One way to reduce this issue is by implementing a more intelligent sampling scheme. One way is sample on a per user or per API key basis. For example, any user who is a top 20% customer will have a sample rate of 10% whereas the rest of your customers will have a sample rate of 100% (i.e. capture all activity). This means you need a mechanism to propagate the sample rates to your agent.
Collection network
Regardless if your analytics service is accessible only from your own infrastructure only or is accessible from the intranet, you should have a system that can handle fail over in case one of the collection nodes goes down. A well designed network will leverage DNS-based load balancing across multiple data centers around the world such as AWS Route 53 or Azure Traffic Manager with a relatively short TTL. Within each data center, you can then leverage a proxy server like HAProxy, NGINX, AWS ELB to distribute traffic among your collector nodes. We at Moesif are heavy users of HAProxy to load balance within each data center and Azure’s Traffic Manager to load balance across different data centers. Your collector logic should be very light wight. It’s job should be only authentication, some lightweight input validation, and persisting to disc as quick as possible. This is where solutions like Kafka can be extremely useful.
Roll ups
Even if you sample, you may find that your storage costs are ever increasing and queries take exceedingly long time. Modern databases like Elasticsearch and Cassandra can hold hundreds of terabytes of data with their distributed architecture, yet you’ll run into increasingly long queries (or worse: out of memory errors) when you attempt to perform aggregations on these massive data sets. In addition, the storage requirements continue to increase. When it comes to analytics, you can choose the resolution you want to store the data. This can be the raw events as they come in, or rolled up into stories for all activity that happened in a particular period such as every minute or every hour. Rolling up a metric can drastically reduce storage requirements, but it sacrifices metric resolution. Many analytics systems have a tiered roll up strategy. For example, all data in last 7 days is stored down to the event resolution or on 5 second intervals. Older data greater than 7 days ago can be rolled up into hourly intervals. While even colder data that’s older than a year ago may be rolled up in daily intervals.
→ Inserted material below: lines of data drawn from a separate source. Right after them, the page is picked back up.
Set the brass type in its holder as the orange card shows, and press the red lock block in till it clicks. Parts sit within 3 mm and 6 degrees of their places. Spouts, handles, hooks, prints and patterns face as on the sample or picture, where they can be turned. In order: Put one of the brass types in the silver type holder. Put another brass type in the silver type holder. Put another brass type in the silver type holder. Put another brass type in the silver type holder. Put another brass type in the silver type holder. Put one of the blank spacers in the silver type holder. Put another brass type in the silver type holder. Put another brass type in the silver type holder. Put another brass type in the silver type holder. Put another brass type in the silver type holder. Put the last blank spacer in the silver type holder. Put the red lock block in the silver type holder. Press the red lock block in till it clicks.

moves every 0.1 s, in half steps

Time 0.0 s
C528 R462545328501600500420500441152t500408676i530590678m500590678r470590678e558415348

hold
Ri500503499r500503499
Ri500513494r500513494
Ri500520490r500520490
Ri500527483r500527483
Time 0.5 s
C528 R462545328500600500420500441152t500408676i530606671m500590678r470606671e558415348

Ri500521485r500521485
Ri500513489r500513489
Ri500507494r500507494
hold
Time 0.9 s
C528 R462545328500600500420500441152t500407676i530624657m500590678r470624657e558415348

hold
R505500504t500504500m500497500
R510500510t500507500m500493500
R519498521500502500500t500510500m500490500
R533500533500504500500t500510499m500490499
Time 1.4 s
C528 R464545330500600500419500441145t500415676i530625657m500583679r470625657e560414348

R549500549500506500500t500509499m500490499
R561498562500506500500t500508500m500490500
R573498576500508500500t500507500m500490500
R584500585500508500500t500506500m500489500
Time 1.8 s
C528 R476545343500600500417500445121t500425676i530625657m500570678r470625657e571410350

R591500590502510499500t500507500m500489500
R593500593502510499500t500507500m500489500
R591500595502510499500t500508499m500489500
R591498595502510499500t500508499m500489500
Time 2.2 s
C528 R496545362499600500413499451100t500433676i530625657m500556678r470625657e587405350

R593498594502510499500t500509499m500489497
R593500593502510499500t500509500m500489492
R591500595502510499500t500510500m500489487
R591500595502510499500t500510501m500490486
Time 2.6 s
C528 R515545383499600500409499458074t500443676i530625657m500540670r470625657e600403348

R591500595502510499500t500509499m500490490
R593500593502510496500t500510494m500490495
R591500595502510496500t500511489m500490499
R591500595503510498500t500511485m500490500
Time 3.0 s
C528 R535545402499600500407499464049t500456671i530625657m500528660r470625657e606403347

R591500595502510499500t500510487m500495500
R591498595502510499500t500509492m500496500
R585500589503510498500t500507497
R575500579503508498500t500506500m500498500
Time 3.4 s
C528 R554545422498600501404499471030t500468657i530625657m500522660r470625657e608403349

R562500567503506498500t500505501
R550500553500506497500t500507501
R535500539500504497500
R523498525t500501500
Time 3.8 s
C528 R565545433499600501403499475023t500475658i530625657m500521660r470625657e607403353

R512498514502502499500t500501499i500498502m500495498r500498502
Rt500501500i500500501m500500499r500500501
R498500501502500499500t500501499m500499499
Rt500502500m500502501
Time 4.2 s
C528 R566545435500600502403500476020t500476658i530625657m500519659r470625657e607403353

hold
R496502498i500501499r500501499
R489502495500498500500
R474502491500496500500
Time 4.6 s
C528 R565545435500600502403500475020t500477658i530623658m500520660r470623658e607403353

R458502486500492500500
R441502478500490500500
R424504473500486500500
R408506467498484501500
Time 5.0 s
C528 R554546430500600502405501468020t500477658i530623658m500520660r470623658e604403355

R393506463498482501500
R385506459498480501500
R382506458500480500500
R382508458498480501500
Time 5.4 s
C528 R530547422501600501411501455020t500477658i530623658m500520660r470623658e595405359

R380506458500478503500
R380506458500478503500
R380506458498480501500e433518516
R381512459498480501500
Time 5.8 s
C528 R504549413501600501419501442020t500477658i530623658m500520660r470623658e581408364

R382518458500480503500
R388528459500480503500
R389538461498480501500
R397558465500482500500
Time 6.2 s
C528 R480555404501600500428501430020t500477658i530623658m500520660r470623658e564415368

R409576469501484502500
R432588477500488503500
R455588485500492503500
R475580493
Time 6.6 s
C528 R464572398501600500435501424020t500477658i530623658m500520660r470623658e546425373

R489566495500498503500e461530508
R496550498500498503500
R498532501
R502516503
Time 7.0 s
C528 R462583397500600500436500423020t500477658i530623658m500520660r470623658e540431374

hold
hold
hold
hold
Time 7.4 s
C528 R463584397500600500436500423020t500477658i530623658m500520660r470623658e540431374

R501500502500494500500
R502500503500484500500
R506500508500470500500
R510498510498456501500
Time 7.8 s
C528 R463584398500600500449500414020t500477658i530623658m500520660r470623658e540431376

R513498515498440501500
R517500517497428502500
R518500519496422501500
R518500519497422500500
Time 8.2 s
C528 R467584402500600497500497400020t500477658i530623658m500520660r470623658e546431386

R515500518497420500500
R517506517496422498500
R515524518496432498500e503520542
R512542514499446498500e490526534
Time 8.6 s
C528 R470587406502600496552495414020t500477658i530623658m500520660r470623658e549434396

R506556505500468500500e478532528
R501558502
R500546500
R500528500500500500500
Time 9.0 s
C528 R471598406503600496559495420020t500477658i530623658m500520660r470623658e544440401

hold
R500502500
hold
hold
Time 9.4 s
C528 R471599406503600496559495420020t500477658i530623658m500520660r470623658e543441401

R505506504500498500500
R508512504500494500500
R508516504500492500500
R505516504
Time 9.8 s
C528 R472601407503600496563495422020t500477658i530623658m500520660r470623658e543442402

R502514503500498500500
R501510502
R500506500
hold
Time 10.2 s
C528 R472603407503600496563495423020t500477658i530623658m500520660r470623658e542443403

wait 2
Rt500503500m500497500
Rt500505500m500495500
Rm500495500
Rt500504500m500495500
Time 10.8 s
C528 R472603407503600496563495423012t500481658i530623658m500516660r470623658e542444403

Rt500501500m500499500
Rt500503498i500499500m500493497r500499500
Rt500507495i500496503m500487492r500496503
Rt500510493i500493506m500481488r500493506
It’s unlikely you’ll be looking at events down to the exact timestamp
Metric estimation
Sometimes you don’t need an exact count and can live within a certain level of error. Let’s take the example calculating weekly active API keys. Let’s say you have an ordered API log that contains the request time stamp and the API key used to access your API. A naive approach would be to create a map indexed by the weeks and then for each bucket, create a set that contains the unique keys for each bucket. An issue with this approach is you can quickly run out of memory if you have a large number of unique API keys (also known as high-cardinality). A different way to approach this would be leveraging a probabilistic data structure to infer or estimate the uniqueness of the set rather than directly counting. Example probabilistic data structures include HyperLogLog and Bloom Filters After all, you probably are interested in if there was 100 or 10,000 API keys active last week, but if your analytics system reported 101 instead of 100, your decision making wouldn’t differ. For this case, we can leverage HyperLogLog which approximates the number of unique values by estimating the number of leading zeros when the API keys are hashed together via a hashing algorithm. Accuracy is dependent on how many bits are allocated for this bit vector required to store the hashed values. Many modern databases for analytics like Druid and Elasticsearch have HyperLogLog built in, but it’s up to you to ensure your data can leverage them.